I tried with personal photos (screenshotted from Google photos) and it worked pretty well too :
Identified neighborhood in Lisbon where a picture was taken
Identified another picture as taken in Paris
Another one identified as taken in a big polish city, the correct answer was among 4 candidates it listed
I didn’t use a long prompt like the one Scott copies in his post, just short „You’re in GeoGuesser, where was this picture taken” or something like that
i have used tons of personal photos w/ kelsey’s prompt, it has been extremely successful (>75% + never get’s it wrong if one of my friends can guess it too), I’m confident none of these photos are on the internet and most aren’t even that similar to existing photos. Creepily enough it’s not half bad at figuring out where people are indoors as well (not as good, but like it got the neighborhood in Budapest I was in from a photo of a single room, with some items on a table).
Nope, although it is does have a much higher propensity to exhibit GeoGuessr behavior on pictures on or next to a road when given ambiguous prompts (initial post, slightly more rigorous analysis).
I think it’s possible (25%) that o3 was explicitly trained on exactly the GeoGuessr task, but more likely (40%) that it was trained on e.g. minimizing perplexity on image captions, and that knowing the exact location of the image is useful for that, and it managed to evoke the “GeoGuessr” behavior in its reasoning chain once and that behavior was strongly reinforced and now it does it whenever it could plausibly be helpful.

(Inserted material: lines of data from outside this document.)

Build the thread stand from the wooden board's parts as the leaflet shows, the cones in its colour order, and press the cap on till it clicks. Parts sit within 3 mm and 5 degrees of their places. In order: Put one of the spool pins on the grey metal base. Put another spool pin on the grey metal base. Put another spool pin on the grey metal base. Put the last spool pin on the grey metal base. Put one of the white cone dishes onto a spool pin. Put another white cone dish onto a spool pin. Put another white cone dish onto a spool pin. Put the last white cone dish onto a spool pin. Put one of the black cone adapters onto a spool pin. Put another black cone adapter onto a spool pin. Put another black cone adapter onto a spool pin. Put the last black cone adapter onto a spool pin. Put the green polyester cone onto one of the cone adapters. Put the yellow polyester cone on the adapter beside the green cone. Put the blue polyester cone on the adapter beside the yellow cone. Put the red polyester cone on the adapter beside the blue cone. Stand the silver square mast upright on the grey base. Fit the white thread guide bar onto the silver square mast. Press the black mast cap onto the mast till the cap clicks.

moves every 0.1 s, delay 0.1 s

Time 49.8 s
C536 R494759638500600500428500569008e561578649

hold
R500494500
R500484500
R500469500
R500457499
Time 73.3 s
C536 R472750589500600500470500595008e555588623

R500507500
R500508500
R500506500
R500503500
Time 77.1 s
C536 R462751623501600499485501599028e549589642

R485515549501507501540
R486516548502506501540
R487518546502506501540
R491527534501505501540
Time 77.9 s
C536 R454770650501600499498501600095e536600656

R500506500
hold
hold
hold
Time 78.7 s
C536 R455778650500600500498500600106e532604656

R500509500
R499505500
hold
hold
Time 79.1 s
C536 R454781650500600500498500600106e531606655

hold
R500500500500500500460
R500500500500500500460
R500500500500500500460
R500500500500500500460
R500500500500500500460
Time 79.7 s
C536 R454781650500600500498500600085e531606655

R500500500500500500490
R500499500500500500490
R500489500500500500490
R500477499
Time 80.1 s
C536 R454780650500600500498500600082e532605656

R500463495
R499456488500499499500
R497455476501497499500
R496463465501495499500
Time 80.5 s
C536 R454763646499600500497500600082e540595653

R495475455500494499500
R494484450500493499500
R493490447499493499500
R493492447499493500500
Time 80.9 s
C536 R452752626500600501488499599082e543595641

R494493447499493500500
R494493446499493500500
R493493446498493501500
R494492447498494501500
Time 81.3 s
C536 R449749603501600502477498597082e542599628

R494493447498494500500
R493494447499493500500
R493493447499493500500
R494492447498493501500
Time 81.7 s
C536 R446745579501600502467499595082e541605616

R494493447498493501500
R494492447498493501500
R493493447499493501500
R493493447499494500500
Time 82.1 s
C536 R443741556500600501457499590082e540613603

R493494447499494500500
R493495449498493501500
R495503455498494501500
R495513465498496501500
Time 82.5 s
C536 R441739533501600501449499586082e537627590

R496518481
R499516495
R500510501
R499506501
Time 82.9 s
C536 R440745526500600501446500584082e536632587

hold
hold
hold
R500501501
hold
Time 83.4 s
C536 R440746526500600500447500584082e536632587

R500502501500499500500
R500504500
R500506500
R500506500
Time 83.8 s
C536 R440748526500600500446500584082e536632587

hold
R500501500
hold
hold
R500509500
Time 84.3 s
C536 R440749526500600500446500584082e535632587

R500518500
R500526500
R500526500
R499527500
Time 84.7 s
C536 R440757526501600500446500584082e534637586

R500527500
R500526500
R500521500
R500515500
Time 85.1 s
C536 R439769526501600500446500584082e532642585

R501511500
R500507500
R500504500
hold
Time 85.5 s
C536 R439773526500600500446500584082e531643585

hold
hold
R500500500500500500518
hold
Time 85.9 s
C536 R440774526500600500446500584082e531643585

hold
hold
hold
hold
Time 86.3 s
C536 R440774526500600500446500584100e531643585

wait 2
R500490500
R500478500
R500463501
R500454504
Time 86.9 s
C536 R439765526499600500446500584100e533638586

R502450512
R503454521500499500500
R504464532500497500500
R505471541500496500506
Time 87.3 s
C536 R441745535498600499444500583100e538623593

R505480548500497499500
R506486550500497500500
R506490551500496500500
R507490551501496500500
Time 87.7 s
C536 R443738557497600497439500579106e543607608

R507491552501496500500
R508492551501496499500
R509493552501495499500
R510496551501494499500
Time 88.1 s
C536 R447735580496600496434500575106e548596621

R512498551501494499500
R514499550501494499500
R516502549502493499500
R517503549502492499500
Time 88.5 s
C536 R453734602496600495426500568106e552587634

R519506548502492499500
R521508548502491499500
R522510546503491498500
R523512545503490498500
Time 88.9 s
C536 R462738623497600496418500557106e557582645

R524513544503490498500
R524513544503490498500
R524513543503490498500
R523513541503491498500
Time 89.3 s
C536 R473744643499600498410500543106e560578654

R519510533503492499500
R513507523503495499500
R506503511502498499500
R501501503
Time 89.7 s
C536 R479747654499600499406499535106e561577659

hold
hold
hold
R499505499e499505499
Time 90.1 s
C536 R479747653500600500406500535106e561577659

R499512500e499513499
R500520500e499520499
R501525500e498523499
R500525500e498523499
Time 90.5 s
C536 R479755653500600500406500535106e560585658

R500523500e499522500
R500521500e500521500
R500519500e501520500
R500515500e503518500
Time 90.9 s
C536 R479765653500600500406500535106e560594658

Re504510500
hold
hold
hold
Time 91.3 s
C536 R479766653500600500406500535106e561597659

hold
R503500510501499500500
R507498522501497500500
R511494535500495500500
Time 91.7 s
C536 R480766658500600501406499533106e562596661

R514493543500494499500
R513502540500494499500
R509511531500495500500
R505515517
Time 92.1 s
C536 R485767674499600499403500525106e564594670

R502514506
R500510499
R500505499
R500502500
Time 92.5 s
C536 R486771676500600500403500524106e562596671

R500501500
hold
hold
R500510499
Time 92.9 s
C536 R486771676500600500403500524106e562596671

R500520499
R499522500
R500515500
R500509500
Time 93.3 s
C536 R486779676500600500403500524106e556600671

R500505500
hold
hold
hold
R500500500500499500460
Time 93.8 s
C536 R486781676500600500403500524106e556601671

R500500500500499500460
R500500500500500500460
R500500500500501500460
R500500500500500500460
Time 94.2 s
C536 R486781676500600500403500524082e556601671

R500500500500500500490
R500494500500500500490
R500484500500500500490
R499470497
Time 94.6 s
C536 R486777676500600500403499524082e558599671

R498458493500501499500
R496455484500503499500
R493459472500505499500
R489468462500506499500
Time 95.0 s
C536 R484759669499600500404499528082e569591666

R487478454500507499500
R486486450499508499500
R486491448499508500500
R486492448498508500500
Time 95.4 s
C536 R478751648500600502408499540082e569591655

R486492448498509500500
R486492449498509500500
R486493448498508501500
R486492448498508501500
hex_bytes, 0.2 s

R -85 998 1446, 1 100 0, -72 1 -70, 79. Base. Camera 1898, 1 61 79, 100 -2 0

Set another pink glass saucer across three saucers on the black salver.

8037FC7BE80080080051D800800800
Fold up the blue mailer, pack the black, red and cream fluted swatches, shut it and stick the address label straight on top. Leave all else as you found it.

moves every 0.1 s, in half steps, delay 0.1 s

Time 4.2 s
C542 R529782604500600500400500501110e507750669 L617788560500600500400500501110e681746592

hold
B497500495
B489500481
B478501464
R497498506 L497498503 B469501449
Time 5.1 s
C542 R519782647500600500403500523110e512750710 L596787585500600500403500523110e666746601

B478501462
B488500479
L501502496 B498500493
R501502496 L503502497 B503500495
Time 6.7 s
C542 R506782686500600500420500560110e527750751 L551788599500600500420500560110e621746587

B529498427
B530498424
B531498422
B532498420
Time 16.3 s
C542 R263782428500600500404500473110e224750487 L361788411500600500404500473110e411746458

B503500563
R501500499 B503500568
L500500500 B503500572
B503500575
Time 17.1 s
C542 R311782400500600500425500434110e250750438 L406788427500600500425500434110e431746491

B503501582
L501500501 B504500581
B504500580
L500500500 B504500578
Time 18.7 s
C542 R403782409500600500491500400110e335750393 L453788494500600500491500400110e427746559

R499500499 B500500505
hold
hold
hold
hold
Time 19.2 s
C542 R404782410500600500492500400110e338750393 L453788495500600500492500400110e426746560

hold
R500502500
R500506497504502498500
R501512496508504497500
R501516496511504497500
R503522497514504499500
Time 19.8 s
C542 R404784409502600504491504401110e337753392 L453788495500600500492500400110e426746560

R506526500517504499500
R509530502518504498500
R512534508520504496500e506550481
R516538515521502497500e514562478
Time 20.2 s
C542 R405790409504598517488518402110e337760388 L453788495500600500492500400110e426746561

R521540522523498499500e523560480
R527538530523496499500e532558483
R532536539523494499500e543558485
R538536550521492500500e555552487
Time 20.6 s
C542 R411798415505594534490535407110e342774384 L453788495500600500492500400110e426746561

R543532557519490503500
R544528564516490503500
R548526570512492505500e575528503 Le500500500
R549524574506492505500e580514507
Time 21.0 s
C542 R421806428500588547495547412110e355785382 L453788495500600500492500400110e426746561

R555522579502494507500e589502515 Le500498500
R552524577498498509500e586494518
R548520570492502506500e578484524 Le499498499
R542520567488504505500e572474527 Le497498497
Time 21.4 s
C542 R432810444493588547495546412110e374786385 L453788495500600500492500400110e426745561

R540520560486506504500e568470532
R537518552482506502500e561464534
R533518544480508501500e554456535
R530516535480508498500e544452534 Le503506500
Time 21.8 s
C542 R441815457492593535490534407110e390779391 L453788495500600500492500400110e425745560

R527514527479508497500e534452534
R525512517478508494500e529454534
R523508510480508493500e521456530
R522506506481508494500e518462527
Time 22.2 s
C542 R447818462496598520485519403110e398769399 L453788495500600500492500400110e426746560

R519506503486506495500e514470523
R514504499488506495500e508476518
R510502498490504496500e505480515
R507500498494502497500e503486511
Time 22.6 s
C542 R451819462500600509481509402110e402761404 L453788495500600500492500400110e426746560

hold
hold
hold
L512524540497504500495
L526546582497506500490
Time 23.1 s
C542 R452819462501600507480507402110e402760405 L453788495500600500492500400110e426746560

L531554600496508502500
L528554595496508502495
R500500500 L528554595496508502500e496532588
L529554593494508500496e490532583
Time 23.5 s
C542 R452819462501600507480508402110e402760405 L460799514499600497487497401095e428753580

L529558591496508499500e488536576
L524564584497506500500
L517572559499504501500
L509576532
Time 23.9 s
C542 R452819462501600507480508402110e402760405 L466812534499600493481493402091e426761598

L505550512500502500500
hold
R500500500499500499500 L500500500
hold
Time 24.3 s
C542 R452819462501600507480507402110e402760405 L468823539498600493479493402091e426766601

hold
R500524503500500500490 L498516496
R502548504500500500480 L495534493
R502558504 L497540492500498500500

My understanding is its not approximately all, it is literally all the images in geoguessr.
Do LLMs perform better at games that are later in the Pokemon series? If difficulty interpreting pixel art is what’s holding them back, it would be less of a problem when playing later Pokemon games with higher-resolution sprites.
There’s the thing where Gemini 2.5 Pro surprisingly isn’t very good at geo guessing, a woman’s tweet is too be linked <here>.
Do we know that it’s the recognising-content-of-images part of the task that is difficult? iirc a couple of years ago there was someone who made a geoguesser “find each other” game where two people could “load into” google maps and would try to meet up. I played it with a friend in a city we both knew. This seems like it might cleave into (some of) the difference between the planning part of the task and the image recognition. I’ll try to find the game (iirc it was a student project, maybe on itch, probably not on steam).
Also note that there are people who can tutor you in geoguesser, but not in interpreting pixel art.
If even one blog that goes through that process step by step ends up in the training data, and it is routinely a useful subtask in image tasks (What and where are correlated), then the subcapacity can be directly elicited.
Could it be that it’s able to rely on an internal model of the globe, which it had a lot more detailed GPS-tracked training on, than it does game worlds?